The oldest Late Pleistocene tracks (~117,000 yrs), from southern Africa, may represent modern humans. However, the majority of Late Pleistocene sites are European, associated with caves in Romania, Greece, France and elsewhere, where hominid track preservation is often of high quality. Dates range from ~10,000 to ~62,000 BP Cavesite mammal tracks are almost exclusively those of carnivores, thus representing a distinctive underground ecology. Late Pleistocene open air sites are reported from widely scattered locations in Africa, Turkey, Tibet, Korea, Australia and even in the New World (Chile, Argentina and Mexico).

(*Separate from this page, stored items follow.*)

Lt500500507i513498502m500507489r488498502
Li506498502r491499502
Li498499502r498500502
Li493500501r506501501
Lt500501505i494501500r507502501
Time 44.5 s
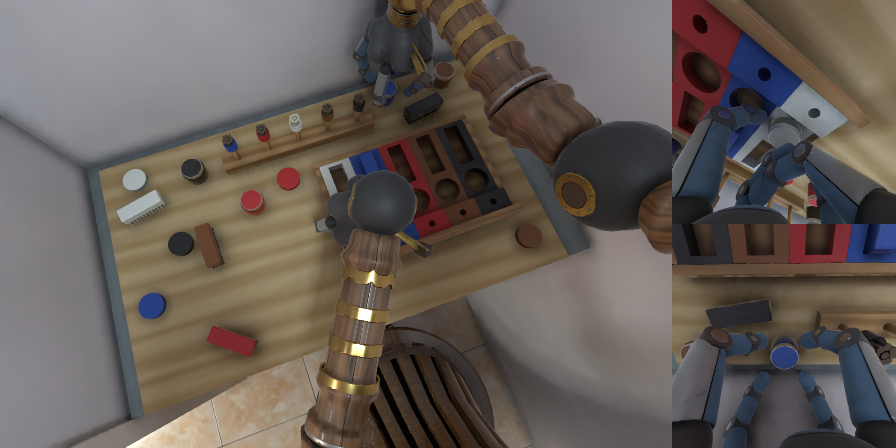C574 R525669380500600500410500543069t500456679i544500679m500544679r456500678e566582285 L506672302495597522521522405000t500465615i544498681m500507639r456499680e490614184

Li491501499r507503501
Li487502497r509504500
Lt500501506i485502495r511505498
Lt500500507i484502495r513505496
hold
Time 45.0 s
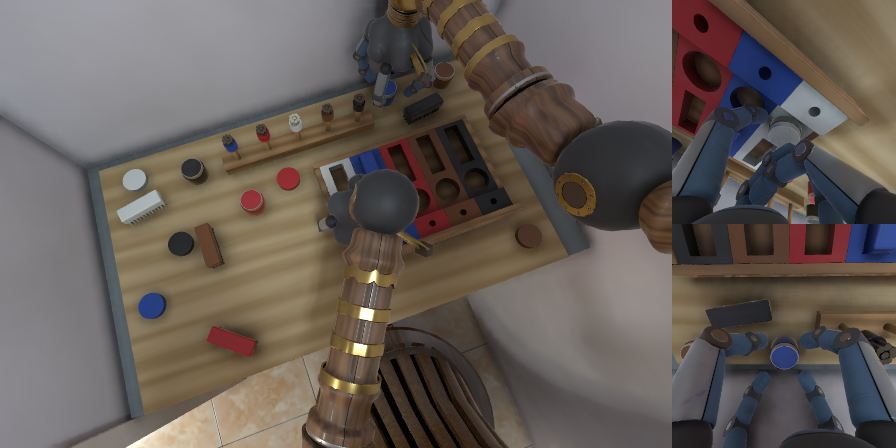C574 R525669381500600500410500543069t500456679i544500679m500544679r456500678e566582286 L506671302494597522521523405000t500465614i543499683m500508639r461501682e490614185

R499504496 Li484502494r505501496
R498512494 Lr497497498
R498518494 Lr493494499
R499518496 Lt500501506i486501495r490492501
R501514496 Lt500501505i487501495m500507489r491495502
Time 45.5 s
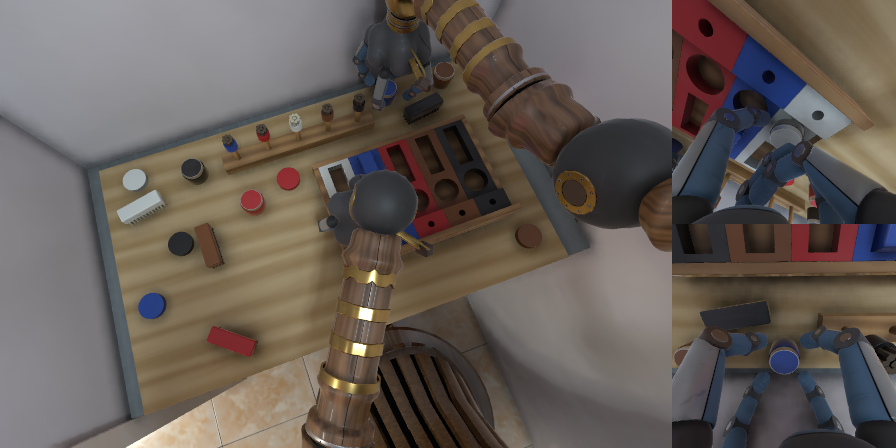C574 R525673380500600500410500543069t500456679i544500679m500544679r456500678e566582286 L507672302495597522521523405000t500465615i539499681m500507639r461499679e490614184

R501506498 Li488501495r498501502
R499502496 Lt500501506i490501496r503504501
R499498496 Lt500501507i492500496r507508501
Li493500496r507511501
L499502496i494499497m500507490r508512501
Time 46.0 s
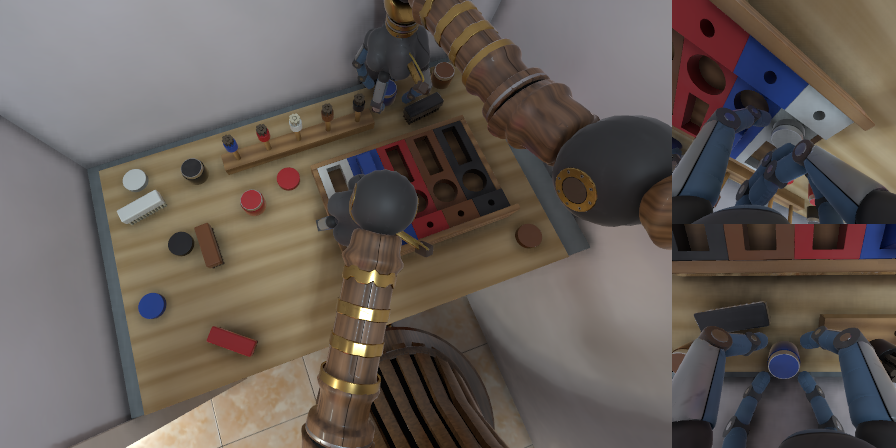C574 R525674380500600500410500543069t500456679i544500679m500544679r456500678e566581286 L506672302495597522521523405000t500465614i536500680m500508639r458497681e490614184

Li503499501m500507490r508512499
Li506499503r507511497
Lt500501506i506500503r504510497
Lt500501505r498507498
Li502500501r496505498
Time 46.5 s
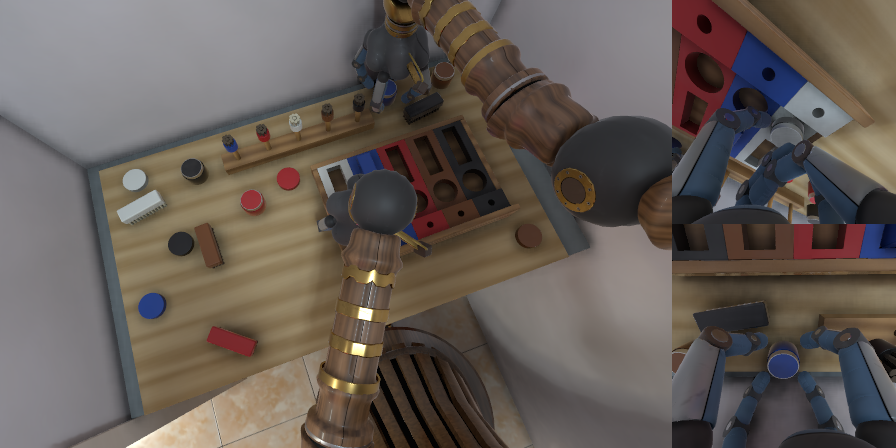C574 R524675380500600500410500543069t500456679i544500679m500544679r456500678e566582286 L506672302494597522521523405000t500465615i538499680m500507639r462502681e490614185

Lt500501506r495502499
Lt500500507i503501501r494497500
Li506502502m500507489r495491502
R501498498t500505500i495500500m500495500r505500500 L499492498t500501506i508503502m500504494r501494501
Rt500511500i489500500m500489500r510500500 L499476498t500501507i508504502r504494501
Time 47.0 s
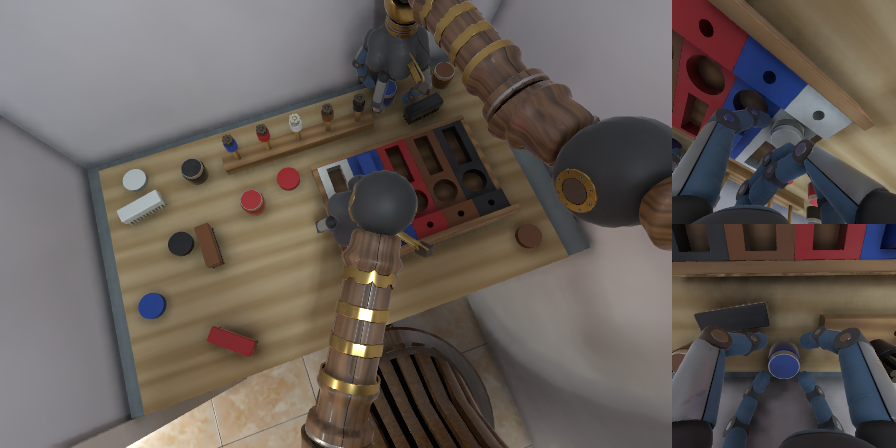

Early to Middle Holocene sites (> ~4,000 yrs BP) mainly occupy riparian, lacustrine, estuarine and littoral settings where the ichnofaunas are dominated by ungulates and shorebirds. Among these sites from England, Nicaragua, Argentina and Mexico and the United States, a few have been described in some detail. Younger Holocene sites are frequently associated with specified cultural periods (e.g., Neolithic, Bronze Age) or specific indigenous cultures, where supplemental archeological evidence may be directly associated with the footprint evidence.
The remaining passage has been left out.